Perhatikanlah ilustrasi gambar berikut

$\begin{array}{|c|c|}\hline \textrm{Nama}&\textbf{R}^{3}\\\hline \textrm{Vektor Satuan}&\textrm{Ruang (Bidang XYZ)}\\\hline \hat{e}_{\bar{a}}=\displaystyle \frac{\bar{a}}{\left | \bar{a} \right |}&\begin{cases} i= &\textrm{vektor satuan} \\ &\textrm{yang searah sumbu X}\\ j= &\textrm{Vektor satuan}\\ &\textrm{yang searah sumbu Y}\\ k=&\textrm{Vektor satuan}\\ &\textrm{searah sumbu Z} \end{cases} \\\hline \textrm{Vektor nol}&\overrightarrow{O}=\begin{pmatrix} 0\\ 0\\ 0 \end{pmatrix}\\\hline \textrm{Vektor posisi}&\overrightarrow{OP}=\vec{p}=\begin{pmatrix} p_{1}\\ p_{2}\\ p_{3} \end{pmatrix}=p_{1}\bar{i}+p_{2}\bar{j}+p_{3}\bar{j}\\\hline \textrm{Besar Vektor}&\overrightarrow{OP}=\sqrt{p_{1}^{2}+p_{2}^{2}+p_{3}^{2}}\\\hline \end{array}$

$\color{blue}\textrm{B. Operasi Vektor}$

$\color{blue}\textrm{1. Sifat-Sifat Aljabar Vektor}$

$\begin{array}{|l|l|l|}\hline 1.&\textrm{Komutatif penjumlahan}&\vec{a}+\vec{b}=\vec{b}+\vec{a}\\\hline 2.&\textrm{Asosiatif penjumlahan}&\left ( \vec{a}+\vec{b} \right )+\vec{c}=\vec{a}+\left ( \vec{b}+\vec{c} \right )\\\hline 3.&\textrm{Elemen Identitas}&\vec{a}+\vec{0}=\vec{0}+\vec{a}=\vec{a}\\\hline 4.&\textrm{Invers Penjumlahan}&\vec{a}+\left ( -\vec{a} \right )=\left ( -\vec{a} \right )+\vec{a}=\vec{0}\\\hline 5.&\textrm{Perkalian dengan skalar}&k\left ( l\vec{a} \right )=\left ( kl \right )\vec{a}\\ &&k\left ( \vec{a}+ \vec{b} \right )=k\vec{a}+k\vec{b}\\ &&k\left ( \vec{a}- \vec{b} \right )=k\vec{a}-k\vec{b}\\\hline 6.&\begin{aligned}&\textrm{Jika A, B, dan C segaris }\\ &\color{blue}\textrm{(Kolinear)} \end{aligned}&\begin{cases} \overrightarrow{AB}=k\overrightarrow{BC} \\ \overrightarrow{AC}=k\overrightarrow{AB} \\ dll \end{cases}\\\hline \end{array}$.

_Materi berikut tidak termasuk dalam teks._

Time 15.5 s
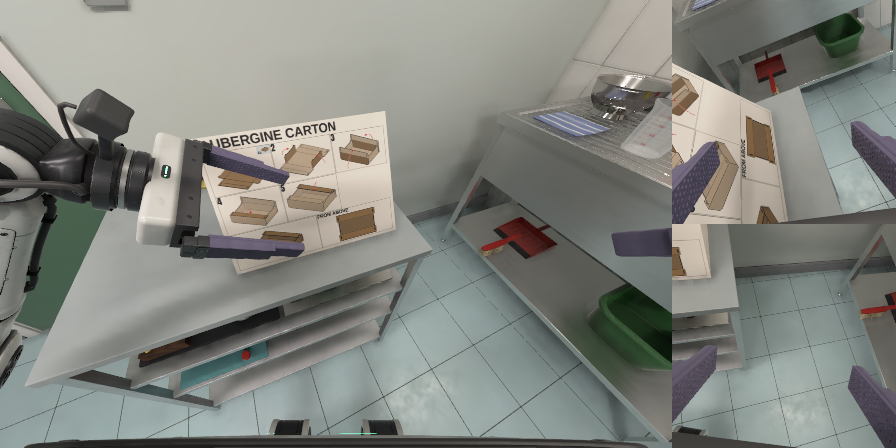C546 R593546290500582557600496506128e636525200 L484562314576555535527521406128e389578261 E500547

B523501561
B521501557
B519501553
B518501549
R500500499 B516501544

$\begin{array}{|c|c|}\hline \color{blue}\textrm{Vektor}&\color{blue}\textrm{Contoh}\\\hline \vec{z}=a\vec{i}+b\vec{j}+c\vec{k}&\begin{aligned}&\textrm{diketahui}\: \: \vec{p}=\vec{i}-2\vec{j}+2\vec{k}\\ &\textrm{maka pangjang vektor}\: \: \vec{p}\: \: \textrm{adalah}\\ &\left | \vec{p} \right |=\sqrt{1^{2}+(-2)^{2}+2^{2}}\\ &\quad\: \: =\sqrt{1+4+4}=\sqrt{9}=3 \end{aligned}\\\hline &\begin{aligned}&\textrm{Vektor satuan dari}\: \: \vec{p}\: \: \textrm{adalah}\\ &\vec{e}_{\vec{p}}=\frac{\vec{p}}{\left | \vec{p} \right |}=\displaystyle \frac{\begin{pmatrix} 1\\ -2\\ 2 \end{pmatrix}}{3}\\ &=\displaystyle \frac{1}{3}\begin{pmatrix} 1\\ -2\\ 2 \end{pmatrix}=\displaystyle \begin{pmatrix} \frac{1}{3}\\ -\frac{2}{3}\\ \frac{2}{3} \end{pmatrix} \end{aligned}\\\hline \end{array}$.

$\LARGE\colorbox{yellow}{CONTOH SOAL}$.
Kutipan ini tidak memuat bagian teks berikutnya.